I wrote this column today about Trump, and Tehran, and the butterfly effect. A few people have reached out with kudos and it’s going viral on the Macleans site. But, after some thought I think I regret writing it for a couple reasons. 1/ <a href="https://t.co/Ht84CIcfug">https://t.co/Ht84CIcfug</a>
—@Scott_Gilmore
Well, not to certain extent. You wrote a string of tweets talking about how much you regretted writing the column. Why is that?
I have absolutely no doubt that President Trump was a pivotal reason for that plane crash.
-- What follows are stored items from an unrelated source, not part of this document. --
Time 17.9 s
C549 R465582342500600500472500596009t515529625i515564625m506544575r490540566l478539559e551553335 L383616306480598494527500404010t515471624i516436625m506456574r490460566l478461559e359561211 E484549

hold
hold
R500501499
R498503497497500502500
If he hadn't ordered that assassination, those people would still be alive.
But I also think that sometimes we just need to mourn, and that there are moments when it doesn't do any of us any good to be trying to drag politics into a tragedy.
And then the second reason why I was uncomfortable with it was I knew that that column would go viral probably. And the reason is because it hit all the right buttons. And that made me question what my motivation was for writing it.
The media industry has really changed and we are driven by traffic and clicks. And as a result, a lot of the more reasoned and reasonable conversations that we should be having are being drowned out by the more explosive columns, the type of columns I frequently write. And so that left me with some unease as well.
So you felt it was button-pushing.
I felt it was button-pushing.
The moment that I wrote the column, I think it was sincere. But I also think that I am a cog in a wheel here, that I am part of an industry that is continually pushing conflict forward because they're the ones that pay the bills, they're the ones that get the traffic. And that doesn't necessarily mean that they're they're healthy for us as a society. And sometimes we just need to sit back and think slower as opposed to reacting faster.